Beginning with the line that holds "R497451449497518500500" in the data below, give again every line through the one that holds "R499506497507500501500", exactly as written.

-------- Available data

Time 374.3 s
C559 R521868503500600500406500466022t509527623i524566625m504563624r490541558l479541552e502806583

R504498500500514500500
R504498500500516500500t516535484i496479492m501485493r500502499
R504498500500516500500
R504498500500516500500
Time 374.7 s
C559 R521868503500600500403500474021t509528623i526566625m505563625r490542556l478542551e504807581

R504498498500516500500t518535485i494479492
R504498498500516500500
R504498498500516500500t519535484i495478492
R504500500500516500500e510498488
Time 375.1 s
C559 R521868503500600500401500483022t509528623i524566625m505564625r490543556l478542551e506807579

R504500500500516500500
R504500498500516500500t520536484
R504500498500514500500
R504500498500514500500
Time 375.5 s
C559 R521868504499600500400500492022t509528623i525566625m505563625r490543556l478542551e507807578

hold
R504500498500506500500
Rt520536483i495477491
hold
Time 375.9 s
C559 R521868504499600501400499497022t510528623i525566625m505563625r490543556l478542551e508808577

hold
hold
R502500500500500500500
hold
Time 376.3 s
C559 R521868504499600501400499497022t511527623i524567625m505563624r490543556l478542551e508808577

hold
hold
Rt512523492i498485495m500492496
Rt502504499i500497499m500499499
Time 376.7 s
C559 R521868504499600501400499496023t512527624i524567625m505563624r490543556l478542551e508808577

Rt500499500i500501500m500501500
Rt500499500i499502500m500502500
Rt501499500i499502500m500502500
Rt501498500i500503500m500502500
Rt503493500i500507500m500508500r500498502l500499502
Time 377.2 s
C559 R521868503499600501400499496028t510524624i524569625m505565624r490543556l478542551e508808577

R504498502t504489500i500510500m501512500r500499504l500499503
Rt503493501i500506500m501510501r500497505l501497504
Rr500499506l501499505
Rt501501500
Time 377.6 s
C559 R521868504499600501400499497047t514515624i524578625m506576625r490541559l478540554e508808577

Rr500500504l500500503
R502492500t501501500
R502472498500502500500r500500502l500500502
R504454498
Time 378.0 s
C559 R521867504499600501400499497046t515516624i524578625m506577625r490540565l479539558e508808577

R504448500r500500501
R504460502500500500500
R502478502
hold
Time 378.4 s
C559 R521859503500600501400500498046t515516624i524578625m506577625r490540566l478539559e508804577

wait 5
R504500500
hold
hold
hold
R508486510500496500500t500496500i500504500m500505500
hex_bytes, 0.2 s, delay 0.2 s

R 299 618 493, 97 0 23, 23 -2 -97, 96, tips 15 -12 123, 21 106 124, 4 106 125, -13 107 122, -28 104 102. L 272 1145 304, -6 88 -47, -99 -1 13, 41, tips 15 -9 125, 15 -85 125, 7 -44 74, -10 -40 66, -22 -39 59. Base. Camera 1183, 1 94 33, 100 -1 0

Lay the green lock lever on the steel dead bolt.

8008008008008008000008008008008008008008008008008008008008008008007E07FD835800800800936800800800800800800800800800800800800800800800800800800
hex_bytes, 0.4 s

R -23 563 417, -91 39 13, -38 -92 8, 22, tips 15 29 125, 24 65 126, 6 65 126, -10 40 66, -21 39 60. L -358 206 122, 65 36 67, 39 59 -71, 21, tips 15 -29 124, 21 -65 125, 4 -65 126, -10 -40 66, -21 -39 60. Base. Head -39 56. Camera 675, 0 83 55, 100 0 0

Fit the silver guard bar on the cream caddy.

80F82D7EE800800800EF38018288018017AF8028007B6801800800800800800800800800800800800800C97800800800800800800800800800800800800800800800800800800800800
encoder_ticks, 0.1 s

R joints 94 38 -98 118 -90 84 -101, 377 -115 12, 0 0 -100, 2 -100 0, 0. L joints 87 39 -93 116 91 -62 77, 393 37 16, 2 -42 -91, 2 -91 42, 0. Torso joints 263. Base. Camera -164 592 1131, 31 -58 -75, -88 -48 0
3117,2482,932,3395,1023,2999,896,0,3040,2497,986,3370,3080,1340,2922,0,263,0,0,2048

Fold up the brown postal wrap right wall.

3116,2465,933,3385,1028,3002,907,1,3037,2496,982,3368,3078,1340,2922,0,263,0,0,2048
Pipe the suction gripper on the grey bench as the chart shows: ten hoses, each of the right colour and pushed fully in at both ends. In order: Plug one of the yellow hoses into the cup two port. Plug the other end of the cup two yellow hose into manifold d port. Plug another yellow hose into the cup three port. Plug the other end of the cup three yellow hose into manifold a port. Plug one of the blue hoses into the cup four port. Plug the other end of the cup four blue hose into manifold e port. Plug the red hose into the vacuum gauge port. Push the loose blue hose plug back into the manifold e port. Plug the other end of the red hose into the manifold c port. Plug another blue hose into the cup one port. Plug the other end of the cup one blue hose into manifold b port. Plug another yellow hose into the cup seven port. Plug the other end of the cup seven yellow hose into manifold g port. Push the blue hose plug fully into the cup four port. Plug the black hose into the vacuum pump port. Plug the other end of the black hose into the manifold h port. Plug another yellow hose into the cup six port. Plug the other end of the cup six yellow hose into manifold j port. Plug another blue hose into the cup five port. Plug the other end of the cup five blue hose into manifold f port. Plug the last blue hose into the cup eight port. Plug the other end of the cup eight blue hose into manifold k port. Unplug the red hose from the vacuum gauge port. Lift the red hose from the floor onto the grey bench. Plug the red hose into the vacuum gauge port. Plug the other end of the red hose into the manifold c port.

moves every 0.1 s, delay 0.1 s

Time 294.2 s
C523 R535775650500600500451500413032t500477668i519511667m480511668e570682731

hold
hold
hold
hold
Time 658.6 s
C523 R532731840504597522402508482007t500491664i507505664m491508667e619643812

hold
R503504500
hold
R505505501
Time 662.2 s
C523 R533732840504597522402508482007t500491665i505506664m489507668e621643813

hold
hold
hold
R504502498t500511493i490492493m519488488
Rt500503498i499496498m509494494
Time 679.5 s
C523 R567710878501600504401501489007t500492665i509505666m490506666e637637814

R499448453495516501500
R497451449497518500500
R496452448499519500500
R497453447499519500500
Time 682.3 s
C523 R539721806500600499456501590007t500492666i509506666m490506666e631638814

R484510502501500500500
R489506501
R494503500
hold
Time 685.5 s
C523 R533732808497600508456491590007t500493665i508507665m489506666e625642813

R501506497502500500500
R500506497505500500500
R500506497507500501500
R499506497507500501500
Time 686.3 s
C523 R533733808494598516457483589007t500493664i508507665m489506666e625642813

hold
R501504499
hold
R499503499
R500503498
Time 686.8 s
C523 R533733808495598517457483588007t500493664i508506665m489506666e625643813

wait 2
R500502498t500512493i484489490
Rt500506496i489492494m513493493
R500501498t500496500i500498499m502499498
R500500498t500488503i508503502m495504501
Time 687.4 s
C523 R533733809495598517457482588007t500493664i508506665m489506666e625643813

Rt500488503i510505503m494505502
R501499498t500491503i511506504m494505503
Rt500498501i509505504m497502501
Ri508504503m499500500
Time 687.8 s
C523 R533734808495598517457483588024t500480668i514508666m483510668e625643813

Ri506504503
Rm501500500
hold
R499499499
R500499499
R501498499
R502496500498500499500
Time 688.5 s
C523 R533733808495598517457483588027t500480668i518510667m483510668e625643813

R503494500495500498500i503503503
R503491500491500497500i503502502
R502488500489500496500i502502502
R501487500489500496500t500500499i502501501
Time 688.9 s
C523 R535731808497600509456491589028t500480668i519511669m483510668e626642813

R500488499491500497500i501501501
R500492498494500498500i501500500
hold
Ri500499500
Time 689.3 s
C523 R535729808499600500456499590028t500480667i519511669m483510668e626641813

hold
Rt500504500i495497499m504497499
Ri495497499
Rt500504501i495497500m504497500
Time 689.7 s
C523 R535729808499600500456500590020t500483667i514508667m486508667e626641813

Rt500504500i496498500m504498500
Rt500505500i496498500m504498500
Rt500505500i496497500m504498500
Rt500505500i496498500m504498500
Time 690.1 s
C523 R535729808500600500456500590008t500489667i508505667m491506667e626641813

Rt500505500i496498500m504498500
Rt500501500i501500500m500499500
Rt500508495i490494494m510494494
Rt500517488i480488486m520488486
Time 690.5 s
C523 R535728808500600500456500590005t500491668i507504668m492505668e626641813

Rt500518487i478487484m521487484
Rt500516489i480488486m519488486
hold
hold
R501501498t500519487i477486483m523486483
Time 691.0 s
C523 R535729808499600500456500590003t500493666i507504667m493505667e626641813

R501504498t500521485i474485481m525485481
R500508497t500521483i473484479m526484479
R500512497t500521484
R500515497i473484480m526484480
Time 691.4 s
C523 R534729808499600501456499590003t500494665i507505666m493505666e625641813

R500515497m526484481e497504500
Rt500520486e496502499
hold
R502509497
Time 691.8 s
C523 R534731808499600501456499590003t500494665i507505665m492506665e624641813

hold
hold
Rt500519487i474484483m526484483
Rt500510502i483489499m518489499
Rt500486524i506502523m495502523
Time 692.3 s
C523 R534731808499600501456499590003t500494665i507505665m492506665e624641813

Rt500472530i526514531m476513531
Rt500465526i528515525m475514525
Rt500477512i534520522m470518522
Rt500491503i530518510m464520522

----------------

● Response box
R497451449497518500500
R496452448499519500500
R497453447499519500500
Time 682.3 s
C523 R539721806500600499456501590007t500492666i509506666m490506666e631638814

R484510502501500500500
R489506501
R494503500
hold
Time 685.5 s
C523 R533732808497600508456491590007t500493665i508507665m489506666e625642813

R501506497502500500500
R500506497505500500500
R500506497507500501500
R499506497507500501500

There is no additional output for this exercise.